La décision adoptée le 15 juin est à priori intéressante : les dettes publiques arrivant au quotidien à échéance- dettes qui figurent à l’actif du bilan de la BCE- seront réinvestis vers des achats d’obligations dont le taux à l’émission est jugé trop élevé. Il s’agit donc de maintenir la fiction d’un taux unique pour l’ensemble de la zone et ainsi d’empêcher les dérives spéculatives risquant d’aboutir à un défaut pour les pays les plus en difficulté ( Italie, Grèce, Espagne, France).
Ce travail d’homogénéisation fut essentiel durant toutes les années 2010 et s’est poursuivi avec des outils aux libellés divers mais aboutissant en toute circonstances à l’achat massif de dette publique et donc à une augmentation colossale de la taille du bilan de la banque centrale. On se rappelle aussi que ces QE se devaient d’obéir à une certaine proportionnalité afin de ne point être coupable d’inéquité : La Grèce ne peut davantage bénéficier des largesses de la banque centrale que l’Allemagne. C’est dire que le QE doit être proportionné à la taille du pays, taille estimée par le PIB. Si donc un pays de taille 10 reçoit 1 au bénéfice du QE, un pays de taille 100 doit recevoir 10. Si maintenant le pays de taille 10 dispose d’un Etat très endetté et très déficitaire alors que le pays de taille 100 dispose d’un budget relativement équilibré, cela signifie que la règle de l’équité, donc celle de la proportionnalité, fera que le second pays recevra beaucoup de largesses monétaires alors même qu’il n’en pas vraiment besoin. Globalement le pays de taille 10 et très endetté recevra relativement peu alors que le pays de taille 100 et budgétairement équilibré recevra beaucoup.
Cette particularité explique l’anomalie des statistiques de la BCE concernant les proportions de dettes publiques détenues par la BCE. On apprend ainsi que l’Allemagne voit 43,6 points de sa dette publique détenue par la BCE, alors que l’Italie ne voit que 27,3 points de sa dette publique détenue par cette même BCE. L’Italie est très endettée (150 points de PIB) alors que l’Allemagne l’est moins (66 points de PIB). Et donc- sachant que le PIB italien est la moitié du PIB allemand- le résultat est que pour faire baisser les taux italiens, la BCE doit acheter de la dette italienne en quantité suffisante pour le marché et acheter beaucoup trop de dettes allemande…qui fait baisser anormalement les taux d’outre Rhin. Plus précisément le rapport des PIB étant de 1 à 2, la BCE achètera 2 fois plus de dette allemande que de dette italienne. La conclusion est qu’il n’est pas facile de limiter les spreads de taux , donc bloquer la fragmentation.
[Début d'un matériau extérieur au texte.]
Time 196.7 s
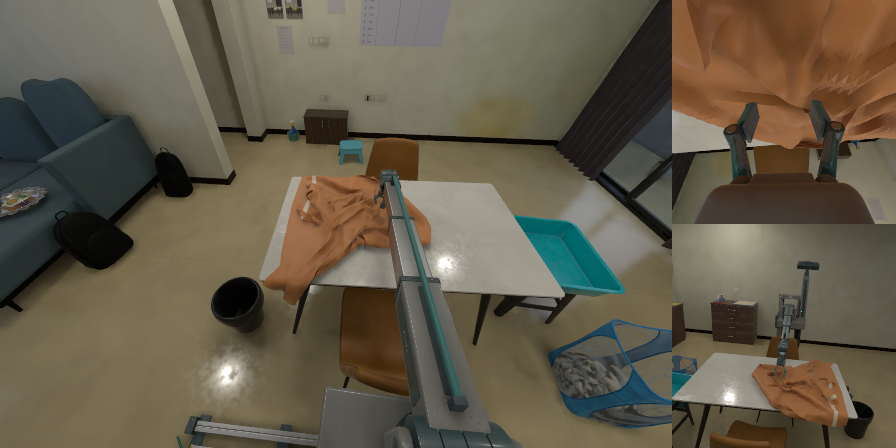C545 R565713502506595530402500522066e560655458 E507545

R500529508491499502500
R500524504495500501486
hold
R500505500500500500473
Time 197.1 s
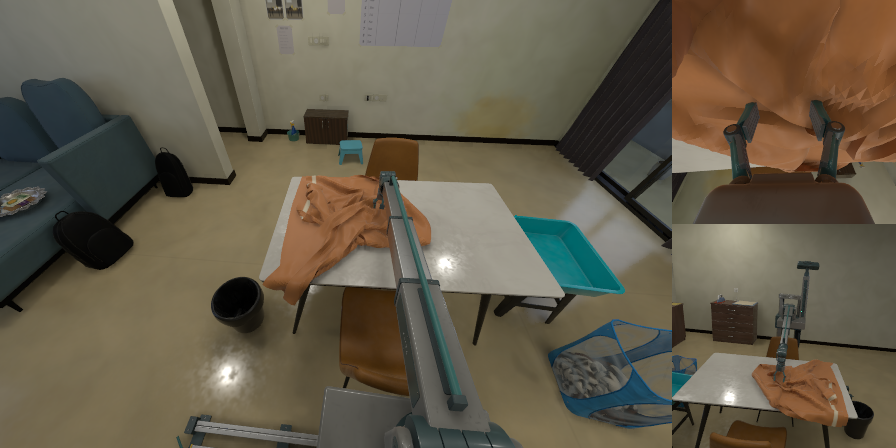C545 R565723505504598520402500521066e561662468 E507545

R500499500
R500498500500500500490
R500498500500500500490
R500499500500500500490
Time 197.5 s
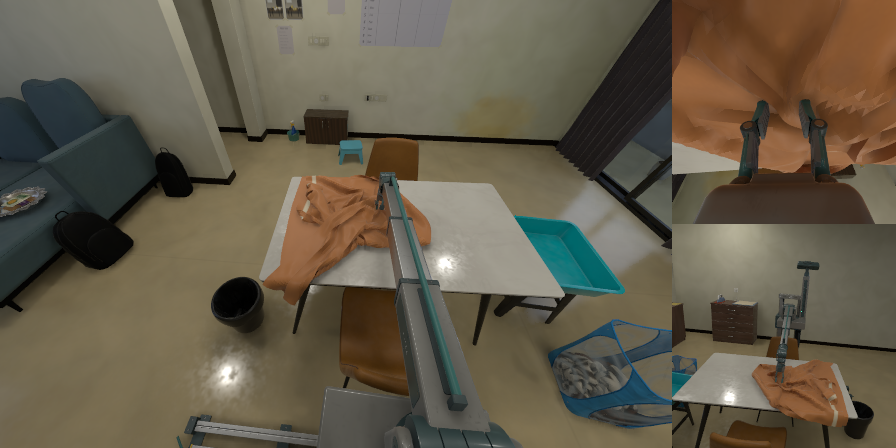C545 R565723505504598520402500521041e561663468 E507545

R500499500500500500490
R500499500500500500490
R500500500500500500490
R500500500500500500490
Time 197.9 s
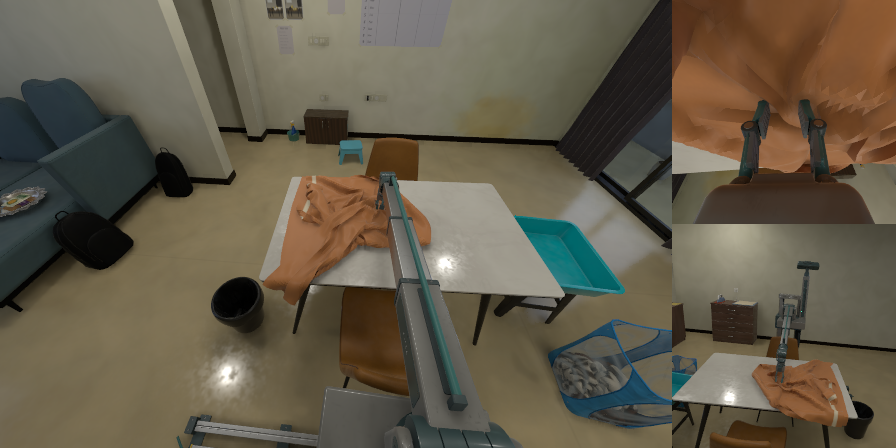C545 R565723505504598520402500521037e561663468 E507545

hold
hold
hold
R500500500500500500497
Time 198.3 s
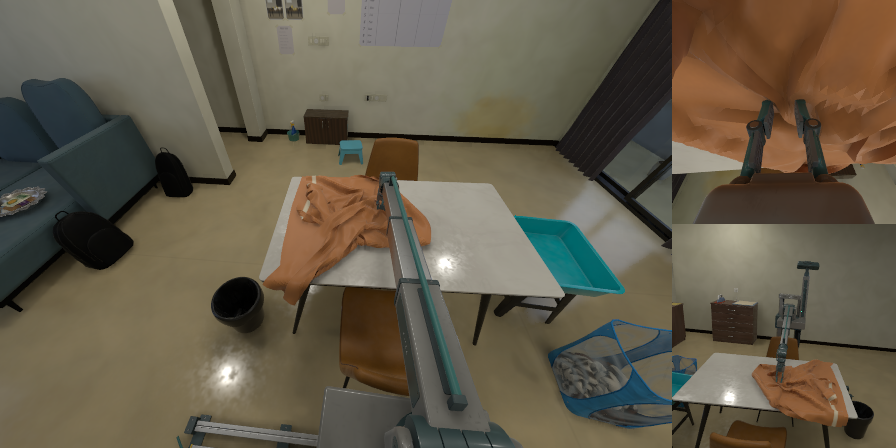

Les circonstances actuelles rappellent le risque de fragmentation à un moment où pour raison d’inflation les QE doivent cesser. La BCE propose ainsi « d’utiliser les restes » : les ressources issues de l’échéance des vieux QE seront mobilisées et transformées en nouveaux achats en direction des dettes dont les taux s’envolent. Comme la matière première est pour l’essentiel des euros du nord, il faudra transformer les vieilles dettes du nord en nouvelles dettes du sud. Sauf à ne plus respecter les règles d’équité et de proportionnalité, on ne voit pas là une arme nouvelle de lutte contre la fragmentation, et ceux d’autant plus que cette matière première est issue d’une mine peu productive : seulement 17 milliards d’euro mensuels sont disponibles au titre des échéances. Certes il est précisé dans le communiquer de la BCE que le conseil des gouverneurs va s’activer à l’édification d’un « nouvel instrument anti-fragmentation ». Il s’agit là d’un exercice de simple communication car on ne voit pas comment il est – sans modification complète de l’architecture européenne- possible de gommer de telles asymétries au sein de la zone euro.